When Mayor Catherine Pugh and the Board of Estimates approved a $24 million expansion of a conduit contract last December, the project was in “non-compliance status” and its contractors under threat of substantial penalties, The Brew has learned.
During the first phase of the contract, Commercial Construction and KCI Technologies had failed to perform key tasks, such as providing field supervision and laborers, and had missed minority and women’s hiring goals by a long shot.
Now the companies were facing forfeiture for “material breaches” of the contract as well as the prospect of having to pay liquidating damages and suffer a two-year suspension from performing city work.
But instead of penalizing the joint venture – as recommended by the city official in charge of the project – the Pugh administration doubled the price of the contract (from $26 million to $50 million) and gave the contractors a green light to start phase 2.
The Money Nexus
What smoothed the path forward for TR-16020, one of the biggest infrastructure projects currently underway in Baltimore?
A major factor was the connection between Mayor Pugh and the two businessmen behind Commercial Construction. Their personal and financial bonds swept aside the MBE and WBE rules enshrined in the City Code and made a mockery of administrative process.
The mayor swept aside MBE and WBE rules as she doubled the price of the conduit award.
The two businessmen are Kevin Johnson, CEO of Commercial Construction and Commercial Group, and J.P. Grant, founder and president of Grant Capital Management. Last week, The Brew identified Grant as a secret investor in Commercial.
Unknown during the first months of Pugh’s mayorship in 2016 and early 2017, Johnson had arranged for his companies to renovate – at a steeply discounted price – her new home in Ashburton.
In roughly the same period, Grant had paid Pugh $114,000 ($100,000 through his finance company and $14,000 through Associated Black Charities) to help her print her “Healthy Holly” children’s books.
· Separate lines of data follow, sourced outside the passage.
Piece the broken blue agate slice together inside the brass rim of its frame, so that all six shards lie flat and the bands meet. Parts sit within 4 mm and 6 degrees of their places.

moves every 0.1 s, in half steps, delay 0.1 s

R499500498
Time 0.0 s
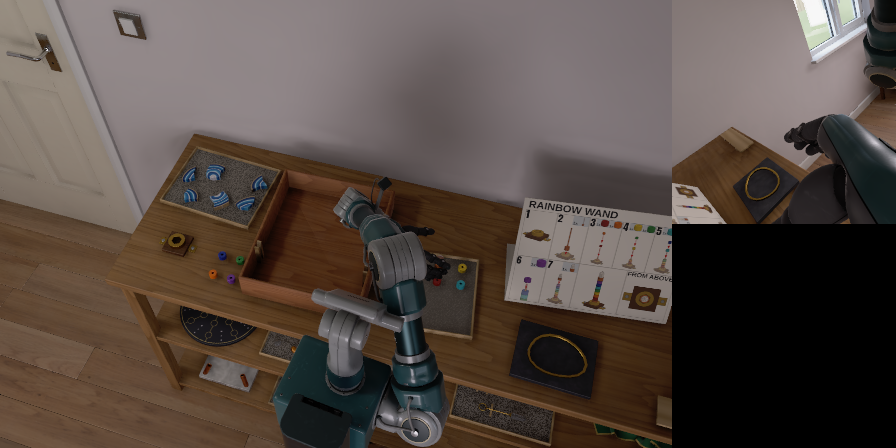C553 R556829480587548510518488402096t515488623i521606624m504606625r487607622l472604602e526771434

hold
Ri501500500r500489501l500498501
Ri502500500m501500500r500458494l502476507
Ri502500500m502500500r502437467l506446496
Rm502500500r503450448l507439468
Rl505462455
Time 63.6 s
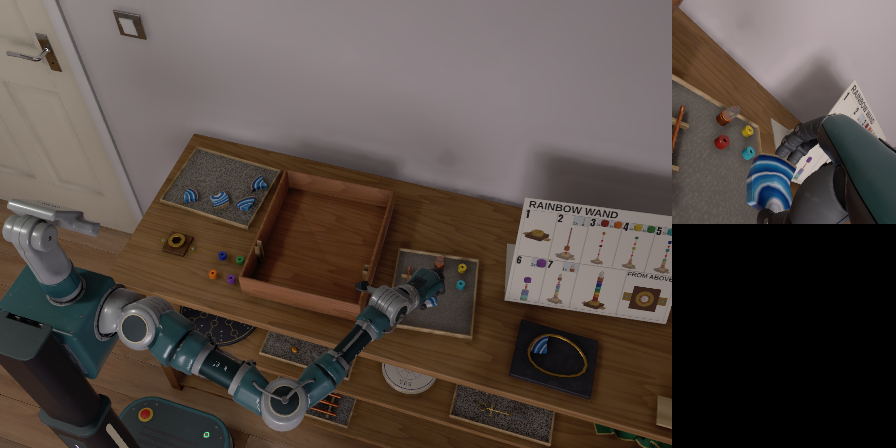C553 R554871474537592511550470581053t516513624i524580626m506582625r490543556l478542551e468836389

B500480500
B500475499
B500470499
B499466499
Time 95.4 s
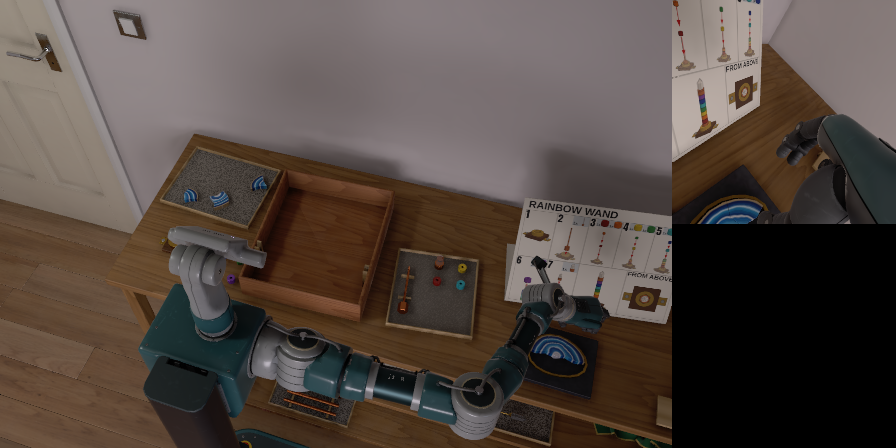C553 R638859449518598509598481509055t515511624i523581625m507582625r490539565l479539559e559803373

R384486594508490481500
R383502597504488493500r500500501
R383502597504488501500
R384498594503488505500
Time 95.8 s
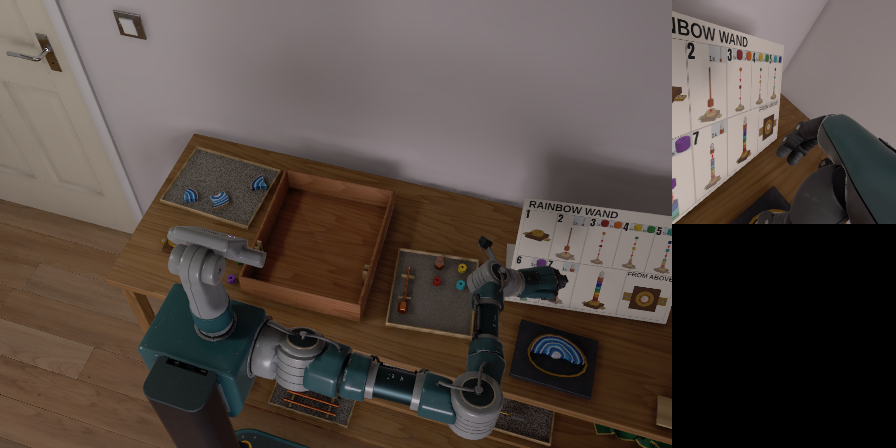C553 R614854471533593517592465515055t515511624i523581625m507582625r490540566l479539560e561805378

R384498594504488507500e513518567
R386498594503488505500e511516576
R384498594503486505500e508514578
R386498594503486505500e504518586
Two years later, Commercial found itself in trouble with the conduit contract it shared with KCI, a politically-wired engineering firm based in Sparks.
Michael E. Thomas, conduit supervisor at Baltimore’s Department of Transportation, was threatening to terminate the contract because of multiple infractions.
His concerns were detailed in a December 13, 2018 letter to Khalil Zaied (Baltimore’s former deputy mayor under Mayor Stephanie Rawlings-Blake), who had been recruited by the joint venture to head the project.
In the letter, obtained by The Brew, Thomas told Zaied that the two companies lacked the bonding capacity to continue the project. He noted that Commercial was pre-qualified at only $8 million and KCI at $24.87 million.
That amount had been sufficient when the contract was initially let in August 2016.
But the Pugh administration’s plan to increase the contract price to $50 million “far exceeds the money limit of the Tri-Venture,” Thomas wrote. He asked KCI and Commercial to “please advise” how they will address this shortcoming, which could expose the city to millions of dollars of losses if the contractors defaulted.
What’s more, Thomas said, KCI and Commercial (Tri-Venture) weren’t supervising the rebuilding of conduit tunnels that carry electric, fiber optic, telephone and other cables under city streets.
Thomas believed Commercial was sending invoices to the city with a 10% mark-up.
The contractors had provided “no substantiation for office support staff or field supervision as per contract line items or certified payrolls for laborers,” Thomas wrote, adding:
“We have seen no indication of KCI/Commercial trucks and/or equipment performing construction tasks.”
At the same time, Thomas believed Commercial Construction had created “an additional organizational level” that resulted in a 10% mark-up in invoices sent to the city.
Spiniello Does the Work
In fact, sources tell The Brew, the majority of the work was performed by Spiniello Companies because Commercial Construction had no prior experience in the conduit business.
Thomas also questioned invoices submitted by KCI/Commercial in the letter.
“It raises an eyebrow,” he wrote, “when observed that Washington Stair and Iron, originally contracted to perform steel fabrication to secure manholes, was replaced by Priority Construction, Paniagua Enterprises and Bryant Concrete, which are contracted to perform concrete, split-duct and concrete, respectively, for exactly the same contract amount.”
Minority and women’s participation goals were woefully below the goals mandated by the Board of Estimates in 2016.
This subjected KCI/Commercial to various potential penalties under Article 4, Subtitle 28, of the City Code.
Thomas recited those penalties as “suspension of contract, withholding of funds, recession of contract based on a material breach, disqualification of contractor from eligibility to provide goods and services to the city for a period not to exceed two years, and payment of liquidated damages.”
Pugh was warned by a prominent lawyer not to award more money until there was an internal review.
Thomas rejected Tri-Venture’s subcontracting plan and recommended that his superiors not issue a notice-to-proceed on phase 2 of the project, the reconstruction of conduits under Greenmount Avenue in Waverly.
If the subcontracting plan and the other issues were not resolved within 30 days, “action against the contract should be pursued,” Thomas concluded.
“The mayor blew it off”
Sources tell The Brew that Mayor Pugh was warned by a prominent lawyer not to award more money to the conduit project until there was an internal review.
“The mayor blew it off. She didn’t give a damn,” a source said.
Instead, Pugh approved the $24 million contract bump-up at the December 19, 2018 BOE meeting – or six days after the Thomas letter was sent to Zaied.
So did the other four members of the board – City Council President Bernard C. “Jack” Young, Comptoller Joan Pratt, Public Works Director Rudy Chow and City Solicitor Andre Davis.
About seven weeks ago, the Greenmount Avenue Phase 2 conduit rebuild was approved by DOT.
And on April 3, amid the escalating Healthy Holly scandal, the BOE was notified that KCI’s bonding capacity had been raised from $24.87 million to an eye-popping $61.68 million.
Thanks to this new reported value, the Commercial/KCI group is now within the “money limits” of the expanded conduit contract approved by the BOE.
NOTE: The Brew has queried the offices of DOT Director Michelle Pourciau, Acting Mayor Young and City Solicitor Davis for information on the current status of TR-16020. So far, we have gotten no response. Attempts to reach Kevin Johnson and J.P. Grant have been unsuccessful.